As birthing units at Gladstone and Biloela remain on bypass, the RDAA has revealed that more hospitals beyond the central Queensland region are under similar stress.
With heavy rain and flooding throughout the region hampering travel and stretching emergency services, grave concerns are now held that pressure will continue to build on an already strained Rockhampton Hospital to accept more pregnant women who can no longer access the smaller centres.
The bypass is preventing most local women from giving birth in the hospitals, unless by elective caesarean, and they instead have to drive more than 100km to Rockhampton when they go into labour.
Beaudesert Hospital in the state’s south east, one of the few maternity units to have been revived in recent years following mass closures of rural birthing units in the early 2000s, has been on obstetric bypass several times in the last month, according to the RDAA.
The disruption to maternity services at what was once one of Queensland’s busiest rural maternity units, will come as a bitter blow to health professionals and medical administrators.
Reopened during the term of the Newman LNP Government under then Health Minister Lawrence Springborg, the reopened Beaudesert Hospital was often cited as a best practice model for rural communities fighting to have their maternity services restored.
Pregnant women in Ingham and Cooktown benefited from the Beaudesert experience.
But according to a recent statement from Rural Doctors Association of Queensland president Dr Matt Masel, those centres also remain vulnerable.
“More recently we have doubled efforts as units like Chinchilla and Weipa struggle to get the required workforce to reopen,” Masel said.
“And, now with larger units such as Gladstone on bypass, what has been a long-term rural challenge has now become a regional one as well.
“In reality that means multiple trips far from home for expectant mothers, time away from work and family and risks of roadside birthing, and worse.”
The deepening crisis has led to calls from Opposition Leader David Crisafulli for Health Minister Yvette D’Ath to resign.
D’Ath told reporters on Wednesday that it would be unsafe to restart full birthing services at Gladstone until all 10 obstetrician positions were filled at the Central Queensland Hospital and Health Service.

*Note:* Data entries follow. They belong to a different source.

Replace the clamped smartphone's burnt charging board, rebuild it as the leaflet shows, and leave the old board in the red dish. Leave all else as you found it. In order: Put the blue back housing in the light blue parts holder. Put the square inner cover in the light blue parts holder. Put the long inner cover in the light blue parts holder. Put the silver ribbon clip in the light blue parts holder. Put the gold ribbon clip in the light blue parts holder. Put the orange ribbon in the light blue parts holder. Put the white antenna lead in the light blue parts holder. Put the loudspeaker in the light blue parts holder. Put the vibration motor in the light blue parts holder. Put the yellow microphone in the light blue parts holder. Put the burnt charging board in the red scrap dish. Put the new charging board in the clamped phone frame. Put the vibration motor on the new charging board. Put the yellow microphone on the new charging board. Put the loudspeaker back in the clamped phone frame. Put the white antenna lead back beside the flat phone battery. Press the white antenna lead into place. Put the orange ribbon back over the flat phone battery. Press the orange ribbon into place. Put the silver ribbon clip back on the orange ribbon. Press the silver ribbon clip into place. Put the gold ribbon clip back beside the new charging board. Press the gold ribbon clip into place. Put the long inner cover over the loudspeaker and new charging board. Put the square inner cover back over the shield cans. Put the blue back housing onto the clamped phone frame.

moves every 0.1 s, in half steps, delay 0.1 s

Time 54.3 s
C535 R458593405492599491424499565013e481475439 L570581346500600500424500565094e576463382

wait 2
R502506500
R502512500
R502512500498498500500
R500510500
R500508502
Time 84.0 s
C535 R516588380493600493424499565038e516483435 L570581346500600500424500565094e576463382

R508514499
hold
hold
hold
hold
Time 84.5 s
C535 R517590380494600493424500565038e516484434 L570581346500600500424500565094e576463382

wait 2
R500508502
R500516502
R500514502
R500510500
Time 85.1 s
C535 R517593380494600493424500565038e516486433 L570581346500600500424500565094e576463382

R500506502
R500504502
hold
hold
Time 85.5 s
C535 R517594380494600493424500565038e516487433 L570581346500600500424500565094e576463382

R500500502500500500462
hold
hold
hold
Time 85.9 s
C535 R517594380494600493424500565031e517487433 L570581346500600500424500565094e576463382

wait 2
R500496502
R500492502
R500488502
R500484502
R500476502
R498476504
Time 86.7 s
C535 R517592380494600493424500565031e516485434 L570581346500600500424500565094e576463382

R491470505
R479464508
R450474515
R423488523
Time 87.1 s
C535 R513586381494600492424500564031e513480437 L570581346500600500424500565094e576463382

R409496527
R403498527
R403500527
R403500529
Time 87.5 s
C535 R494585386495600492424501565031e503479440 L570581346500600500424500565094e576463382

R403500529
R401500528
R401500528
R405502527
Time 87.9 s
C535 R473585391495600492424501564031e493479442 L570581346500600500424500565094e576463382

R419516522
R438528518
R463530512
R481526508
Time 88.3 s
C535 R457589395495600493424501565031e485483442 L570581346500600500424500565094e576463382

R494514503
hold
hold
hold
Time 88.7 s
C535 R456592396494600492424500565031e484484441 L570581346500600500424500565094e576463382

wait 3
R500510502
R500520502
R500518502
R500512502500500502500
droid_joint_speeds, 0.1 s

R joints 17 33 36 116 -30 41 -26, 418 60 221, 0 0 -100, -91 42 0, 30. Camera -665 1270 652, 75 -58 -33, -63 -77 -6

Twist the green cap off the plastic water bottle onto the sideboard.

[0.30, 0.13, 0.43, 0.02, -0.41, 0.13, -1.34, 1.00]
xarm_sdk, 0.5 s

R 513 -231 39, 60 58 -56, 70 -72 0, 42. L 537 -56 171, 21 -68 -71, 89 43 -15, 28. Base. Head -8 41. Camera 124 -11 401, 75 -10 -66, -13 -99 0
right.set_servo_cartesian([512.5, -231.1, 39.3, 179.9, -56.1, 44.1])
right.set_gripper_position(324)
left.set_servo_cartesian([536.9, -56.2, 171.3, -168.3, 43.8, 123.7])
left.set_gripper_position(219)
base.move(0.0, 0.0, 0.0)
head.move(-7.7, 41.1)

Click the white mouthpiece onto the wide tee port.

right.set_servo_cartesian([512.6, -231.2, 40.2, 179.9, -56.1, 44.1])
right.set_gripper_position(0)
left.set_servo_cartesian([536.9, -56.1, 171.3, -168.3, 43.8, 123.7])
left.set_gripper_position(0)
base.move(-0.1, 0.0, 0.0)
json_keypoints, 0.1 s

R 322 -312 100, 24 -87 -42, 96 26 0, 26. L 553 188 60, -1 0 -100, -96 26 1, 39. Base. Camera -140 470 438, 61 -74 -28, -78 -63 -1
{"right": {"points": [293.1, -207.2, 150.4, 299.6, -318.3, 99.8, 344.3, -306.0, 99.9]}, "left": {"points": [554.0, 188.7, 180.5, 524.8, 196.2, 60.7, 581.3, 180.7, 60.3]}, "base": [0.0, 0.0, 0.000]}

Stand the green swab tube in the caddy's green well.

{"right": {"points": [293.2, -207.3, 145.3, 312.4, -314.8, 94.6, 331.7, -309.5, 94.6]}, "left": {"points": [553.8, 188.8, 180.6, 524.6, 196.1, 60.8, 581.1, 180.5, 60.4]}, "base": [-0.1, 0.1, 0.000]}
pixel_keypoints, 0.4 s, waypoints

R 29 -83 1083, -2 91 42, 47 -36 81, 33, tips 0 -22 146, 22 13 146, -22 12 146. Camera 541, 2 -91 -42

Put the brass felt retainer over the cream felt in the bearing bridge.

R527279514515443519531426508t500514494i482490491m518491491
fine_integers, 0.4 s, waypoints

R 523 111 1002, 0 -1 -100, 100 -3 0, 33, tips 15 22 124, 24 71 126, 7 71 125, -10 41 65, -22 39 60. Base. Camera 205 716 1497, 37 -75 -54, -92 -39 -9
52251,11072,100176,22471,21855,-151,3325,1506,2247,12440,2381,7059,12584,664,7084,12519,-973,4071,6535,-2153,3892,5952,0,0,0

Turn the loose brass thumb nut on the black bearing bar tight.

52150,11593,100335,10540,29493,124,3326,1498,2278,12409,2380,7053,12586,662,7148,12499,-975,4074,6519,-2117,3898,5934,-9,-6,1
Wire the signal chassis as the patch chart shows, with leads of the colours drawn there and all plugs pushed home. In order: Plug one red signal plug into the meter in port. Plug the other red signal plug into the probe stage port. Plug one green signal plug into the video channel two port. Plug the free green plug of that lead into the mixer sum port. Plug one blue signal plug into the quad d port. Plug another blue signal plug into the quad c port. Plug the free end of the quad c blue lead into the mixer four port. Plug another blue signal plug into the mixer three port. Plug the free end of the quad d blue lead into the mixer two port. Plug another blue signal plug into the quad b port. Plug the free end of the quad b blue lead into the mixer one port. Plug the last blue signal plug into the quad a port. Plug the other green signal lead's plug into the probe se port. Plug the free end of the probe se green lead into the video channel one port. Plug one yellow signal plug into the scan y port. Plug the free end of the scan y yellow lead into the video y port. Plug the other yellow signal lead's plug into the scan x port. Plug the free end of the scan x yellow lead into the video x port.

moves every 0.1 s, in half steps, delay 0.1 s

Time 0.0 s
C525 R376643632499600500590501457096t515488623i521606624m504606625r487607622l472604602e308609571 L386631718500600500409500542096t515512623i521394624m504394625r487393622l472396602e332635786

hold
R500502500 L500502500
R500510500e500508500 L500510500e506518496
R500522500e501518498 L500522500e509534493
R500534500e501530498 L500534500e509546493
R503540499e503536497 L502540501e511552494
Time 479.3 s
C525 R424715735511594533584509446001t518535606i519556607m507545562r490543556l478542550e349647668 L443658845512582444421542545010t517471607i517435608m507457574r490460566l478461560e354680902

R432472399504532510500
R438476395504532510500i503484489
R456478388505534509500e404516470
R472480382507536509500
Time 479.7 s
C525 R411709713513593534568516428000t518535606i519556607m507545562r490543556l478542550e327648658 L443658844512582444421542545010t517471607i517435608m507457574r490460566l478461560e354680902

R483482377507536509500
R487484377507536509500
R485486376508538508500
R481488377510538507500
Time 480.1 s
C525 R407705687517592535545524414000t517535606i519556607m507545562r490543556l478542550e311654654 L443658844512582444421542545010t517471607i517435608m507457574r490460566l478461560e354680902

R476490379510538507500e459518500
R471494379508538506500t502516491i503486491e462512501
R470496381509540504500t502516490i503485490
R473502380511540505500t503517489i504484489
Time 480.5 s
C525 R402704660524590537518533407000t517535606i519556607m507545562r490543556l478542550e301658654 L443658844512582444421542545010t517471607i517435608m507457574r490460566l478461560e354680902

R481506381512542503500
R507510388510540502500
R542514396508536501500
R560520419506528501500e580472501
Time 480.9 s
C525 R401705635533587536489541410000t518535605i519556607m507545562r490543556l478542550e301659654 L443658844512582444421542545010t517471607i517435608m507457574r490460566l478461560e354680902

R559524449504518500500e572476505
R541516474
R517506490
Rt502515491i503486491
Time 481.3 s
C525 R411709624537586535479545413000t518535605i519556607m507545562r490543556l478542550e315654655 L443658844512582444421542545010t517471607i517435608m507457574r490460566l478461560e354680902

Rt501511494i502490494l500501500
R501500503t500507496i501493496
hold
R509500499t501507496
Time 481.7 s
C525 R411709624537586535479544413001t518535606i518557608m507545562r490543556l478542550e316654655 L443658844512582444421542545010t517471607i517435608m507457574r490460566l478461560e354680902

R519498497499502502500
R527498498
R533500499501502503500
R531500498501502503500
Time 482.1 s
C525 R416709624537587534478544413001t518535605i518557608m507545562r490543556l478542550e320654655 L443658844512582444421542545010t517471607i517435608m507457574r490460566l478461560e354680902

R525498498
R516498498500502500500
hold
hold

“What would be unacceptable is if we sought to bring those services back online in an unsafe way, we cannot do that,” she said.
“I have to take the advice as the minister in ensuring that these services are reintroduced in a safe way. I’m being told that we need 10 FTEs, full-time equivalents, across Rockhampton and Gladstone.”
But the challenges are not only confined to Queensland, with the city of Geelong near Melbourne, also facing the prospect that a private facility, Epworth Healthcare, will shut its maternity unit in March.
The acute shortage of midwives, specialist obstetricians and rural generalist doctors with advanced obstetric skills, has been blamed for the closures.
RDAA president Dr Megan Belot said an “extensive number” of regional and rural locations across Australia, as well as centres in major regional cities like Geelong, had long-standing vacancies for staff required for safe birthing.
“Enough is enough,” she said
“In a wealthy country like Australia, we should be able to guarantee that when a woman needs to go to hospital to give birth – either for a planned delivery or an emergency delivery – she should be able to access the care she needs.
“Unfortunately, this is clearly not the case, and these recent examples are sadly the tip of the iceberg when it comes to the continuing erosion of regional and rural birthing services across Australia.”
D’Ath said she welcomed the government’s efforts to help Queensland Health and Central Queensland Hospital and Health Service to bring obstetric services online as quickly as possible, but cautioned the solution was “not about dollars”.
“You know if it was that simple, you know, we would have the obstetricians there. It is about a lack of obstetricians nationally right now, and particular challenges at that hospital due to personal circumstances and a range of reasons why other obstetricians who were there had to move on,” she said.
Both Belot and Masel continue to advocate for increased funding for rural generalist training, allowing doctors based in rural locations to operate over a wider scope of practice.
As previously reported by InQueensland, the rural generalist model was first developed and championed by Queensland doctors before it was boosted with federal funding from the former Morrison government as the National Rural Generalist Pathway (NRGP).
However, Belot maintains the NRGP has been only “half implemented”.
“We are hopeful that, in light of the latest planned closure and bypasses, the federal and state governments will work urgently to get the pathway fully up and running across the country,” she said.
“Until we start to get real about training more rural generalist doctors with advanced skills in obstetrics and other areas, expose more junior doctors to rural medical careers by boosting the number of rural training places available, and implement better pathways to expand the rural nursing and midwifery workforce, the future of rural maternity care will remain extremely fragile.
“And those at greatest risk will be rural women and their babies.”